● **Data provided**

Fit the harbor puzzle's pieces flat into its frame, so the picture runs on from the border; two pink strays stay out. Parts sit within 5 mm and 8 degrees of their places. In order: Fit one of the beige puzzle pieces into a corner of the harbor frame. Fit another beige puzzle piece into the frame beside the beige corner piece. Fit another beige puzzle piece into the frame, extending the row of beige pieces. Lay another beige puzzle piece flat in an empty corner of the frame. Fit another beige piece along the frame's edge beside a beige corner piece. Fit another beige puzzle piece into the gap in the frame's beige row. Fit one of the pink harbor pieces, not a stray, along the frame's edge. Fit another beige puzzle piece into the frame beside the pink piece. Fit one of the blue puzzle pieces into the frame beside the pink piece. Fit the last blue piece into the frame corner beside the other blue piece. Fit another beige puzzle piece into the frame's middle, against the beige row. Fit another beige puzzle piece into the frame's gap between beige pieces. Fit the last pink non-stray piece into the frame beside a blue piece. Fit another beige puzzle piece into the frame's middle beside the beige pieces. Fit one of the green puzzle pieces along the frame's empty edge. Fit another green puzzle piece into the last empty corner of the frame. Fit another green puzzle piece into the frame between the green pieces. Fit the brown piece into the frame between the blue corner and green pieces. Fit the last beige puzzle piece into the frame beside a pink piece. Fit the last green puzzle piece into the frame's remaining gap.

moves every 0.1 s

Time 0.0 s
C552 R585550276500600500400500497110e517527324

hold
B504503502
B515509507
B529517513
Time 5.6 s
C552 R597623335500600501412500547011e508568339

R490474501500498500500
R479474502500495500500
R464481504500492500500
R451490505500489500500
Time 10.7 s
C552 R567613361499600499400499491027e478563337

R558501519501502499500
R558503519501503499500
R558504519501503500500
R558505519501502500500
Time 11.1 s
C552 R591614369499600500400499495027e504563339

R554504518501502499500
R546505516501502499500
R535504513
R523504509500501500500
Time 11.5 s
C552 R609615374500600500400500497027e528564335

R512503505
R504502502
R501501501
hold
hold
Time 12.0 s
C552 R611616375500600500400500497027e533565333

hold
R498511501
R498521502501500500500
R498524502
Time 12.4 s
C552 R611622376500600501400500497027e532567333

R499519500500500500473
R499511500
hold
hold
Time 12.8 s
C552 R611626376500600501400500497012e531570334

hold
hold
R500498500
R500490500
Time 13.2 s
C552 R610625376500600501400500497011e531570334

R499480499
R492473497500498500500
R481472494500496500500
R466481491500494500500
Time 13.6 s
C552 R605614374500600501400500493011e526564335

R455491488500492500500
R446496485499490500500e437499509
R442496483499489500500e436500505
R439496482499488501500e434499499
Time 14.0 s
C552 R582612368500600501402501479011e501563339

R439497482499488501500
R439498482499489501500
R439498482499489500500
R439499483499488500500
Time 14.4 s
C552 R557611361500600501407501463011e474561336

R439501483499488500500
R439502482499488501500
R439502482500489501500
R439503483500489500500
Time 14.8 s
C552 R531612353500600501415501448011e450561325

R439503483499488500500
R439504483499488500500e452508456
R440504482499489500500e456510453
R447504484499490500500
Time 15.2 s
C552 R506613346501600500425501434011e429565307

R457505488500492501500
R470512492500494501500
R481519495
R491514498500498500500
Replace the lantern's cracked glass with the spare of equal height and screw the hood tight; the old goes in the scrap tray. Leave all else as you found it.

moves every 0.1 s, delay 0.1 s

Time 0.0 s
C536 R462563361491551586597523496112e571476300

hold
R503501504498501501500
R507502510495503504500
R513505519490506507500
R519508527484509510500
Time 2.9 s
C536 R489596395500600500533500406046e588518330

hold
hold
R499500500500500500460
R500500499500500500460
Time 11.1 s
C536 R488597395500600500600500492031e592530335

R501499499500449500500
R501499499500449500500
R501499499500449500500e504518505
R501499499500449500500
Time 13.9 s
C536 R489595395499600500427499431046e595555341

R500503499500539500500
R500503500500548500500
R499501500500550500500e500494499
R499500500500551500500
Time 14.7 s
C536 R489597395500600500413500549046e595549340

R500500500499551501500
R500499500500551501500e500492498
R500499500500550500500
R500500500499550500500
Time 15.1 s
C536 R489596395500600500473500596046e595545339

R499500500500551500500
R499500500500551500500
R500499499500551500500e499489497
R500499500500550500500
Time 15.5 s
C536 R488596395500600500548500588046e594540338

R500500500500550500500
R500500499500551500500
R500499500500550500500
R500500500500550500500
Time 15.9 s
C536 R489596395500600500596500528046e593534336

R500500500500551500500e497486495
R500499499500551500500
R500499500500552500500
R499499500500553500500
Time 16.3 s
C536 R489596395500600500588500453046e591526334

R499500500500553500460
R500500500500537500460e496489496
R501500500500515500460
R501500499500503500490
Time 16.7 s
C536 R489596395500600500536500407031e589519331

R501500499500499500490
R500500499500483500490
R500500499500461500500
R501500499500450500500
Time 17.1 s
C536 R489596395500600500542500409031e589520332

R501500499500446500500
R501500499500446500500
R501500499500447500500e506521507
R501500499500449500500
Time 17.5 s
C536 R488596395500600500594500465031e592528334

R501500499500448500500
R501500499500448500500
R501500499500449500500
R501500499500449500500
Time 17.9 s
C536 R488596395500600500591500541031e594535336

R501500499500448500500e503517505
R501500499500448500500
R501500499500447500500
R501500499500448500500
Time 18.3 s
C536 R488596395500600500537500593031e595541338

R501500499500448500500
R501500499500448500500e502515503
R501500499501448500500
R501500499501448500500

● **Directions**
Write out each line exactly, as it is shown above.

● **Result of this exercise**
Fit the harbor puzzle's pieces flat into its frame, so the picture runs on from the border; two pink strays stay out. Parts sit within 5 mm and 8 degrees of their places. In order: Fit one of the beige puzzle pieces into a corner of the harbor frame. Fit another beige puzzle piece into the frame beside the beige corner piece. Fit another beige puzzle piece into the frame, extending the row of beige pieces. Lay another beige puzzle piece flat in an empty corner of the frame. Fit another beige piece along the frame's edge beside a beige corner piece. Fit another beige puzzle piece into the gap in the frame's beige row. Fit one of the pink harbor pieces, not a stray, along the frame's edge. Fit another beige puzzle piece into the frame beside the pink piece. Fit one of the blue puzzle pieces into the frame beside the pink piece. Fit the last blue piece into the frame corner beside the other blue piece. Fit another beige puzzle piece into the frame's middle, against the beige row. Fit another beige puzzle piece into the frame's gap between beige pieces. Fit the last pink non-stray piece into the frame beside a blue piece. Fit another beige puzzle piece into the frame's middle beside the beige pieces. Fit one of the green puzzle pieces along the frame's empty edge. Fit another green puzzle piece into the last empty corner of the frame. Fit another green puzzle piece into the frame between the green pieces. Fit the brown piece into the frame between the blue corner and green pieces. Fit the last beige puzzle piece into the frame beside a pink piece. Fit the last green puzzle piece into the frame's remaining gap.

moves every 0.1 s

Time 0.0 s
C552 R585550276500600500400500497110e517527324

hold
B504503502
B515509507
B529517513
Time 5.6 s
C552 R597623335500600501412500547011e508568339

R490474501500498500500
R479474502500495500500
R464481504500492500500
R451490505500489500500
Time 10.7 s
C552 R567613361499600499400499491027e478563337

R558501519501502499500
R558503519501503499500
R558504519501503500500
R558505519501502500500
Time 11.1 s
C552 R591614369499600500400499495027e504563339

R554504518501502499500
R546505516501502499500
R535504513
R523504509500501500500
Time 11.5 s
C552 R609615374500600500400500497027e528564335

R512503505
R504502502
R501501501
hold
hold
Time 12.0 s
C552 R611616375500600500400500497027e533565333

hold
R498511501
R498521502501500500500
R498524502
Time 12.4 s
C552 R611622376500600501400500497027e532567333

R499519500500500500473
R499511500
hold
hold
Time 12.8 s
C552 R611626376500600501400500497012e531570334

hold
hold
R500498500
R500490500
Time 13.2 s
C552 R610625376500600501400500497011e531570334

R499480499
R492473497500498500500
R481472494500496500500
R466481491500494500500
Time 13.6 s
C552 R605614374500600501400500493011e526564335

R455491488500492500500
R446496485499490500500e437499509
R442496483499489500500e436500505
R439496482499488501500e434499499
Time 14.0 s
C552 R582612368500600501402501479011e501563339

R439497482499488501500
R439498482499489501500
R439498482499489500500
R439499483499488500500
Time 14.4 s
C552 R557611361500600501407501463011e474561336

R439501483499488500500
R439502482499488501500
R439502482500489501500
R439503483500489500500
Time 14.8 s
C552 R531612353500600501415501448011e450561325

R439503483499488500500
R439504483499488500500e452508456
R440504482499489500500e456510453
R447504484499490500500
Time 15.2 s
C552 R506613346501600500425501434011e429565307

R457505488500492501500
R470512492500494501500
R481519495
R491514498500498500500
Replace the lantern's cracked glass with the spare of equal height and screw the hood tight; the old goes in the scrap tray. Leave all else as you found it.

moves every 0.1 s, delay 0.1 s

Time 0.0 s
C536 R462563361491551586597523496112e571476300

hold
R503501504498501501500
R507502510495503504500
R513505519490506507500
R519508527484509510500
Time 2.9 s
C536 R489596395500600500533500406046e588518330

hold
hold
R499500500500500500460
R500500499500500500460
Time 11.1 s
C536 R488597395500600500600500492031e592530335

R501499499500449500500
R501499499500449500500
R501499499500449500500e504518505
R501499499500449500500
Time 13.9 s
C536 R489595395499600500427499431046e595555341

R500503499500539500500
R500503500500548500500
R499501500500550500500e500494499
R499500500500551500500
Time 14.7 s
C536 R489597395500600500413500549046e595549340

R500500500499551501500
R500499500500551501500e500492498
R500499500500550500500
R500500500499550500500
Time 15.1 s
C536 R489596395500600500473500596046e595545339

R499500500500551500500
R499500500500551500500
R500499499500551500500e499489497
R500499500500550500500
Time 15.5 s
C536 R488596395500600500548500588046e594540338

R500500500500550500500
R500500499500551500500
R500499500500550500500
R500500500500550500500
Time 15.9 s
C536 R489596395500600500596500528046e593534336

R500500500500551500500e497486495
R500499499500551500500
R500499500500552500500
R499499500500553500500
Time 16.3 s
C536 R489596395500600500588500453046e591526334

R499500500500553500460
R500500500500537500460e496489496
R501500500500515500460
R501500499500503500490
Time 16.7 s
C536 R489596395500600500536500407031e589519331

R501500499500499500490
R500500499500483500490
R500500499500461500500
R501500499500450500500
Time 17.1 s
C536 R489596395500600500542500409031e589520332

R501500499500446500500
R501500499500446500500
R501500499500447500500e506521507
R501500499500449500500
Time 17.5 s
C536 R488596395500600500594500465031e592528334

R501500499500448500500
R501500499500448500500
R501500499500449500500
R501500499500449500500
Time 17.9 s
C536 R488596395500600500591500541031e594535336

R501500499500448500500e503517505
R501500499500448500500
R501500499500447500500
R501500499500448500500
Time 18.3 s
C536 R488596395500600500537500593031e595541338

R501500499500448500500
R501500499500448500500e502515503
R501500499501448500500
R501500499501448500500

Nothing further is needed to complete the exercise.